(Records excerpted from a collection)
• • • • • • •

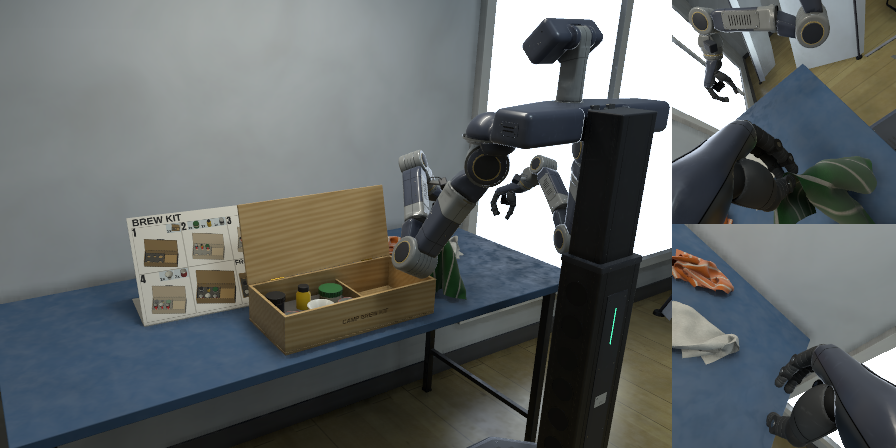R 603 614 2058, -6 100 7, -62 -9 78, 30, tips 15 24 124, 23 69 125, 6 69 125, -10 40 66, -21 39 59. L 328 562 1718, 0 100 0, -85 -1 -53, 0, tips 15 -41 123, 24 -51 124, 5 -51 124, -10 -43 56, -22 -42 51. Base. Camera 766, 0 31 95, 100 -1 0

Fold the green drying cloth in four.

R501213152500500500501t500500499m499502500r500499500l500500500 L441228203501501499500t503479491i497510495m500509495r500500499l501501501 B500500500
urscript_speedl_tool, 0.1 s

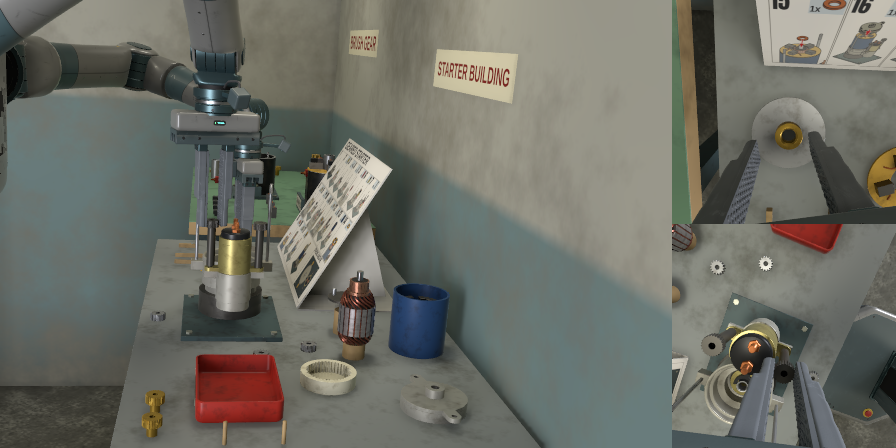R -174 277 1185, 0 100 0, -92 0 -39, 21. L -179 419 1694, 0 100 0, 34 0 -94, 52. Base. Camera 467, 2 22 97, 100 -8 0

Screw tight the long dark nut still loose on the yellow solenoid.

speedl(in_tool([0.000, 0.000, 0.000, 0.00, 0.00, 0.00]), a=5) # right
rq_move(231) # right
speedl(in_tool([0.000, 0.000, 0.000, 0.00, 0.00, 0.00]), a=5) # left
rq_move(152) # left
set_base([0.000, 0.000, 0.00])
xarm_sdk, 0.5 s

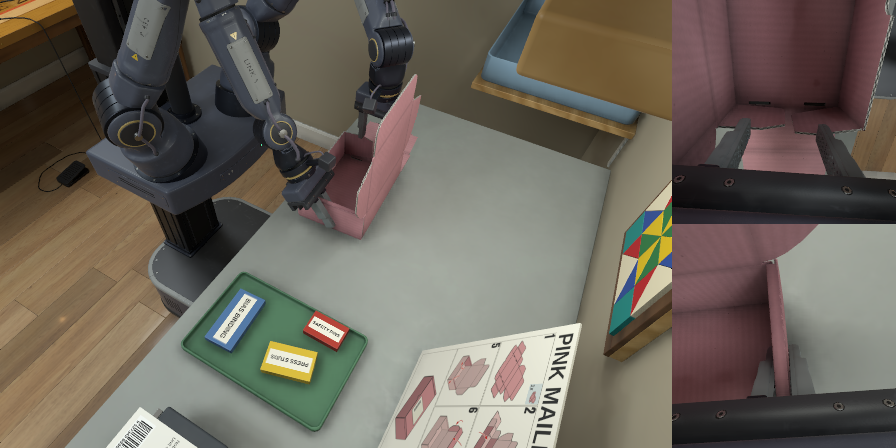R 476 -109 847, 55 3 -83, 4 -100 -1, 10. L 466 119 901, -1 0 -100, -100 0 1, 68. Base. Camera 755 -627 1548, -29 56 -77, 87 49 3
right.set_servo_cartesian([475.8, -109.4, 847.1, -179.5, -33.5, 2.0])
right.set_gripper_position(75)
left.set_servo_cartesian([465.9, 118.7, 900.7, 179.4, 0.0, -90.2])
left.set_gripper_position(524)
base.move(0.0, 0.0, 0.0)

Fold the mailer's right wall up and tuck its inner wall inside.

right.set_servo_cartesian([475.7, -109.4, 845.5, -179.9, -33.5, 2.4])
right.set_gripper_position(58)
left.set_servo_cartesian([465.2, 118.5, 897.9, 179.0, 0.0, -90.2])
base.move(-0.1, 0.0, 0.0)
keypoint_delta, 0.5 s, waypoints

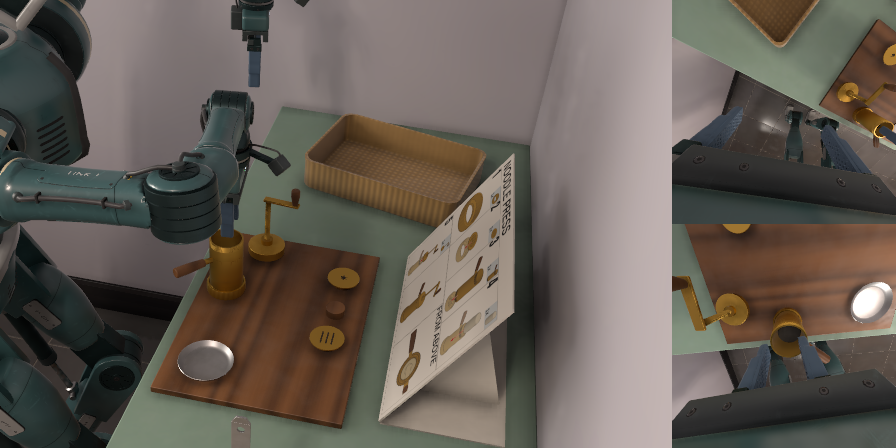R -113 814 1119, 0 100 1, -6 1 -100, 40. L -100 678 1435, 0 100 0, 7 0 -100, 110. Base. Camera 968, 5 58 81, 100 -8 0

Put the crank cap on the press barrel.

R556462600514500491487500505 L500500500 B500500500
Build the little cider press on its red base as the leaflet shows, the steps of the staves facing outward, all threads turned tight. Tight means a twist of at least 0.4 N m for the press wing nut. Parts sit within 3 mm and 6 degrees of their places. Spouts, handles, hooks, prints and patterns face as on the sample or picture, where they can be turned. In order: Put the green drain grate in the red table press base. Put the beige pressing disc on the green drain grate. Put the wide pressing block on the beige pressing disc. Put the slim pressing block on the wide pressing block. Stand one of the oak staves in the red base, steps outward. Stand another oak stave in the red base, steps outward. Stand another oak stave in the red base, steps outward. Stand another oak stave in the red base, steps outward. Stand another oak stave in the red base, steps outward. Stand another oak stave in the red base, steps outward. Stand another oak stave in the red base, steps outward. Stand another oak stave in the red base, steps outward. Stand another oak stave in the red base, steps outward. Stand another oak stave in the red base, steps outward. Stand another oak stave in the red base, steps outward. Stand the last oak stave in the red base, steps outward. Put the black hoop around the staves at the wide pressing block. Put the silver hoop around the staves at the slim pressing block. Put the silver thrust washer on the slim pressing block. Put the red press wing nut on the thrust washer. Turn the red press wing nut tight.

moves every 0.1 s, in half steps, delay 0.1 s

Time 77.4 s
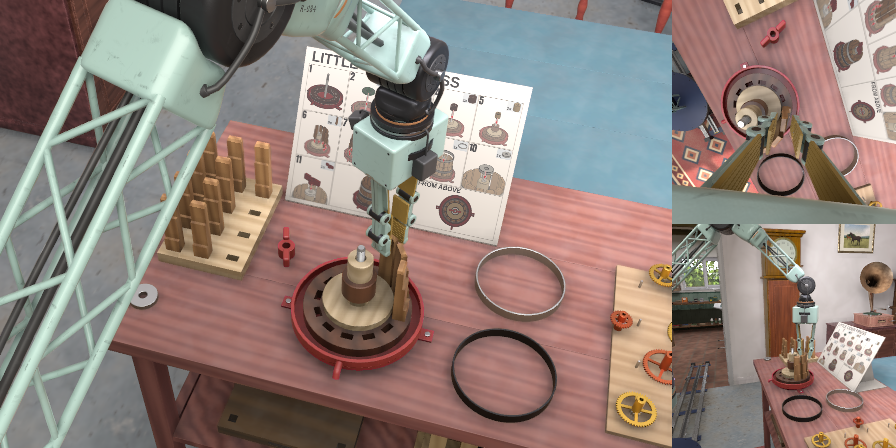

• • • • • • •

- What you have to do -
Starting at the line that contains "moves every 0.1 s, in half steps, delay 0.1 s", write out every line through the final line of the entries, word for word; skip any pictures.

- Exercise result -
moves every 0.1 s, in half steps, delay 0.1 s

Time 77.4 s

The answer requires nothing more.